From e0afbb690099149c162ec75492afc14ea9ee4d81 Mon Sep 17 00:00:00 2001
From: Cursor Agent <cursoragent@cursor.com>
Date: Wed, 6 May 2026 06:02:04 +0000
Subject: [PATCH 3/3] fix(tabular): avoid NestedTensor CTXSEQ batches when
 using Opacus DP

Opacus 1.x per-sample gradient hooks hit NotImplementedError on NestedTensorCPU
(aten::new_empty). For DP training, collate CTXSEQ as padded dense tensors with -1
padding; SequentialContextEmbedders already masks -1 and maps to embedding index 0.

Non-DP sequential training keeps nested CTXSEQ collate for unchanged behavior.

Co-authored-by: Michi Platzer <michael.platzer@gmail.com>
---
 mostlyai/engine/_tabular/argn.py     |  3 +-
 mostlyai/engine/_tabular/training.py | 46 +++++++++++++++++++++-------
 2 files changed, 37 insertions(+), 12 deletions(-)

diff --git a/mostlyai/engine/_tabular/argn.py b/mostlyai/engine/_tabular/argn.py
index b26d8a89..bb483388 100644
--- a/mostlyai/engine/_tabular/argn.py
+++ b/mostlyai/engine/_tabular/argn.py
@@ -289,7 +289,8 @@ def forward(self, x) -> tuple[dict[str, torch.Tensor], torch.Tensor]:
         mask = None
         for sub_col in self.cardinalities:
             xs = torch.as_tensor(x[sub_col], device=self.device)
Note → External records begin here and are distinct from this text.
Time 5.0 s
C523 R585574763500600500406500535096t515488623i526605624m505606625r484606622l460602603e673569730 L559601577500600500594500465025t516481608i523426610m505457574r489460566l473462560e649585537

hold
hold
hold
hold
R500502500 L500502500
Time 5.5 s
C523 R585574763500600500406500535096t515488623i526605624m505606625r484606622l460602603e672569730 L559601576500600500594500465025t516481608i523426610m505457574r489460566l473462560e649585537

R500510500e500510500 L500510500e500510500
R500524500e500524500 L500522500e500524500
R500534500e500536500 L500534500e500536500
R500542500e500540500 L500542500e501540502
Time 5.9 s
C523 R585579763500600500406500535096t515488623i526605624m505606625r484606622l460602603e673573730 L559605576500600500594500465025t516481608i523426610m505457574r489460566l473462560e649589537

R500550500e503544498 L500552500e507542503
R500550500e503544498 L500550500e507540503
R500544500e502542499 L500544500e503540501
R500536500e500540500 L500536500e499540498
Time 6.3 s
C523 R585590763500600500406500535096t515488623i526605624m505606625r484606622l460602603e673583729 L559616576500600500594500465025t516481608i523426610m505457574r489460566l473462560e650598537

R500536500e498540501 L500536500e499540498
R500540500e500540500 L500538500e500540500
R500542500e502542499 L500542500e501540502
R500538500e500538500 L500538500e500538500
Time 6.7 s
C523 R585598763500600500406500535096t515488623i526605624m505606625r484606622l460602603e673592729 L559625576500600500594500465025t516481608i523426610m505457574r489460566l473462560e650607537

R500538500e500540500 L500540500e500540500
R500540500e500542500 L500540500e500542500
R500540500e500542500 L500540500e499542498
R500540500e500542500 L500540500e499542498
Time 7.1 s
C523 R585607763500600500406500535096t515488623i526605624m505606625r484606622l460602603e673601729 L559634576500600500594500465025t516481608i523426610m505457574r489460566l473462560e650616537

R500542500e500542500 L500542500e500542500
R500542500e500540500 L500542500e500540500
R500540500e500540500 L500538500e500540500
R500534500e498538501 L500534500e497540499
-            xs = torch.nested.to_padded_tensor(xs, padding=-1)
+            if xs.is_nested:
+                xs = torch.nested.to_padded_tensor(xs, padding=-1)
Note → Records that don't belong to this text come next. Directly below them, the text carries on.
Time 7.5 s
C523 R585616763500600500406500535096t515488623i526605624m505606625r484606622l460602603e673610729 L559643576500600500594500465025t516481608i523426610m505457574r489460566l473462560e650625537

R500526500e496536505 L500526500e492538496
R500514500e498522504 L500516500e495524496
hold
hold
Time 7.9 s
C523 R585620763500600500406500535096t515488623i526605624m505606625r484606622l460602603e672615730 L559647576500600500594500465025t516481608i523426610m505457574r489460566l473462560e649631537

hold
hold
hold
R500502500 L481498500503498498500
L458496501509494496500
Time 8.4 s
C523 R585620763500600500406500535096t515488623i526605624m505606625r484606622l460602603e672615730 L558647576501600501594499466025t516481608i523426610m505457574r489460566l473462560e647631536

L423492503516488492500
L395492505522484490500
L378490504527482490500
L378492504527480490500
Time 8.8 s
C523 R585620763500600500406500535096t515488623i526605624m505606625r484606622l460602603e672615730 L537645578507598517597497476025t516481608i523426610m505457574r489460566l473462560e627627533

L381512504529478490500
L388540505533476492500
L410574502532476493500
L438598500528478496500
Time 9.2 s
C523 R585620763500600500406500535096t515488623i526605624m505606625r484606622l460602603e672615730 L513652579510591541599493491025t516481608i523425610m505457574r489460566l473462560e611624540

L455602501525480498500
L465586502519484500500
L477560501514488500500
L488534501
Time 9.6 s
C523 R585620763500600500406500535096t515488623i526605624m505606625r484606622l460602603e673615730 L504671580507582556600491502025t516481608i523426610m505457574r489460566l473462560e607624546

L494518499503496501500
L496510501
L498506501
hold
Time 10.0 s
             mask = (xs != -1).squeeze(-1)
             xs = torch.where(xs == -1, torch.tensor(0), xs)
             xs = self.get(sub_col)(xs)
diff --git a/mostlyai/engine/_tabular/training.py b/mostlyai/engine/_tabular/training.py
index ea87dbb8..204632e9 100644
--- a/mostlyai/engine/_tabular/training.py
+++ b/mostlyai/engine/_tabular/training.py
@@ -138,10 +138,20 @@ class BatchCollator:
     For sequence data, it will sample subsequences with lengths up to max_sequence_window.
     """
 
-    def __init__(self, is_sequential: bool, max_sequence_window: int | None, device: torch.device):
+    def __init__(
+        self,
+        is_sequential: bool,
+        max_sequence_window: int | None,
+        device: torch.device,
+        *,
+        use_nested_ctxseq: bool = True,
+    ):
         self.is_sequential = is_sequential
         self.max_sequence_window = max_sequence_window
         self.device = device
+        # Opacus per-sample gradients do not support NestedTensor on CPU/CUDA; use padded
+        # dense tensors for CTXSEQ when training with DP (see test_tabular_sequential DP path).
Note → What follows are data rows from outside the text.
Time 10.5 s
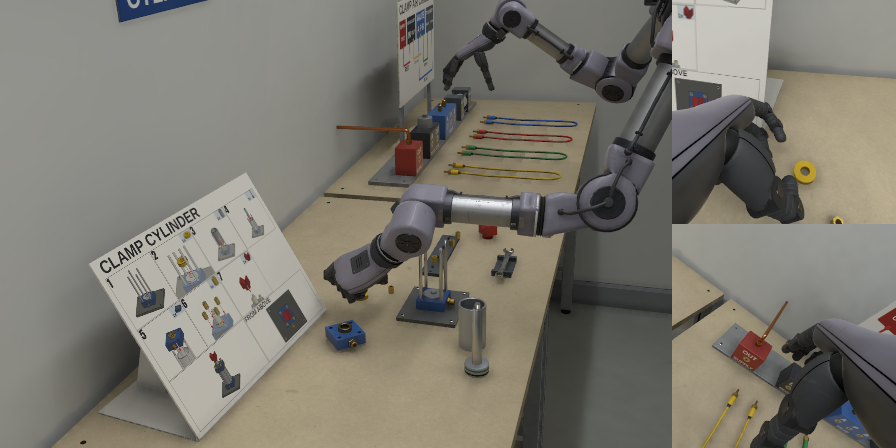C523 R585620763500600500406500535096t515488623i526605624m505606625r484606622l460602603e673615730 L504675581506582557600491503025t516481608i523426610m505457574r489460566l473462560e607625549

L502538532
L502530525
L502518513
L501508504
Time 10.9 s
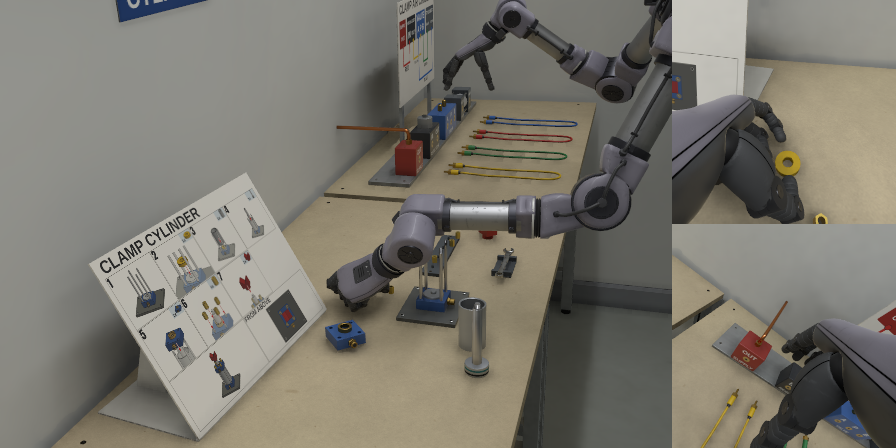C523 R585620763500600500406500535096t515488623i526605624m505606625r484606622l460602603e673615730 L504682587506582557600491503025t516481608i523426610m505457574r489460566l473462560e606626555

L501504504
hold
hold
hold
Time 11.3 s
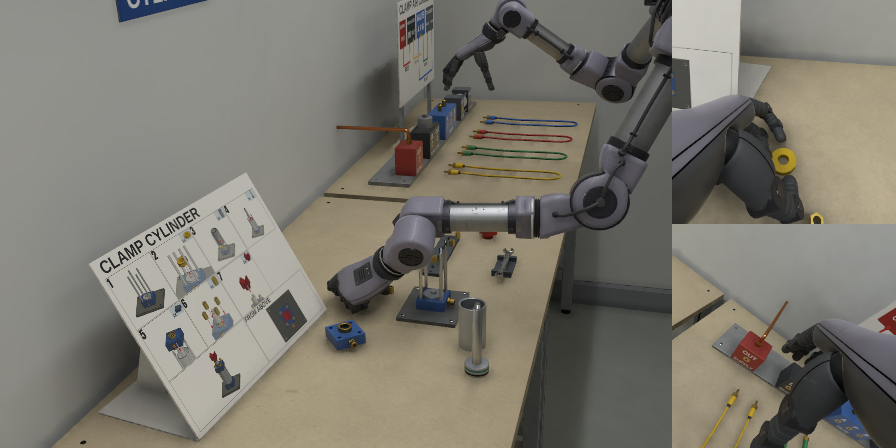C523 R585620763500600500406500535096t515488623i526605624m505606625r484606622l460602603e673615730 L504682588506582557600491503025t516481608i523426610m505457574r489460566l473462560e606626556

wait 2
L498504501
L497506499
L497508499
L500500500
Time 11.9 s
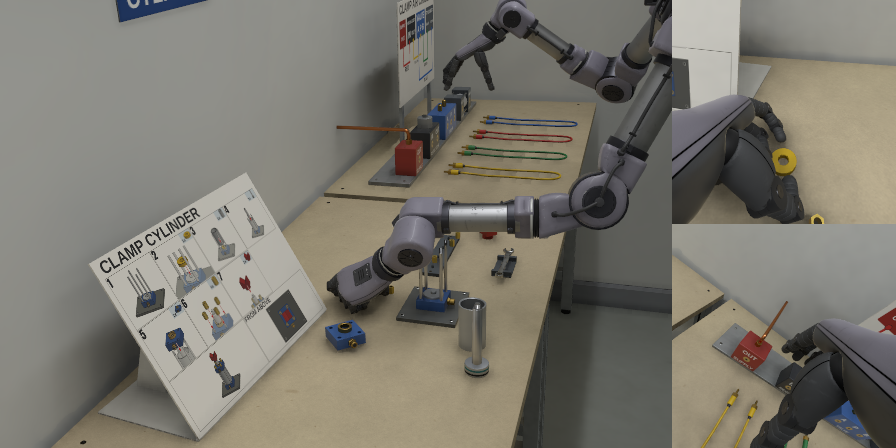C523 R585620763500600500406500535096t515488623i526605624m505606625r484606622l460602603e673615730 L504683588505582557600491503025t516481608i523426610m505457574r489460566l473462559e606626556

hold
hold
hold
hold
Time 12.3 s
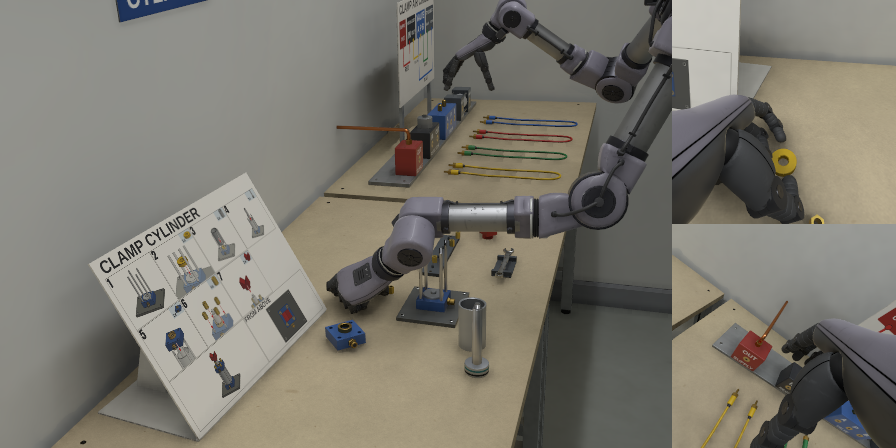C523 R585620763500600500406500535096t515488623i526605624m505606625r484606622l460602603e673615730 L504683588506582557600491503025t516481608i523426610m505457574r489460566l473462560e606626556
+        self.use_nested_ctxseq = use_nested_ctxseq
 
     def __call__(self, batch: list[dict]) -> dict[str, torch.Tensor]:
         batch = pd.DataFrame(batch)
@@ -177,15 +187,26 @@ def _convert_to_tensors(self, batch: pd.DataFrame) -> dict[str, torch.Tensor]:
                     dim=-1,
                 )
             elif column.startswith(CTXSEQ):
-                # construct row tensors and convert the list to nested column tensor
-                tensors[column] = torch.unsqueeze(
-                    torch.nested.as_nested_tensor(
-                        [torch.tensor(row, dtype=torch.int64, device=self.device) for row in batch[column]],
-                        dtype=torch.int64,
-                        device=self.device,
-                    ),
-                    dim=-1,
-                )
+                if self.use_nested_ctxseq:
+                    # construct row tensors and convert the list to nested column tensor
+                    tensors[column] = torch.unsqueeze(
+                        torch.nested.as_nested_tensor(
+                            [torch.tensor(row, dtype=torch.int64, device=self.device) for row in batch[column]],
+                            dtype=torch.int64,
+                            device=self.device,
+                        ),
+                        dim=-1,
+                    )
+                else:
+                    # padded batch (variable-length rows); -1 marks padding (matches SequentialContextEmbedders)
+                    tensors[column] = torch.unsqueeze(
+                        torch.tensor(
+                            np.array(list(zip_longest(*batch[column], fillvalue=-1))).T,
+                            dtype=torch.int64,
+                            device=self.device,
+                        ),
+                        dim=-1,
+                    )
         return tensors
 
     @staticmethod
@@ -544,7 +565,10 @@ def train(
 
         # and see if it's possible to make it compatible with DP
         batch_collator = BatchCollator(
-            is_sequential=is_sequential, max_sequence_window=max_sequence_window, device=device
+            is_sequential=is_sequential,
+            max_sequence_window=max_sequence_window,
+            device=device,
+            use_nested_ctxseq=not with_dp,
         )
         disable_progress_bar()
         trn_dataset = load_dataset("parquet", data_files=[str(p) for p in workspace.encoded_data_trn.fetch_all()])[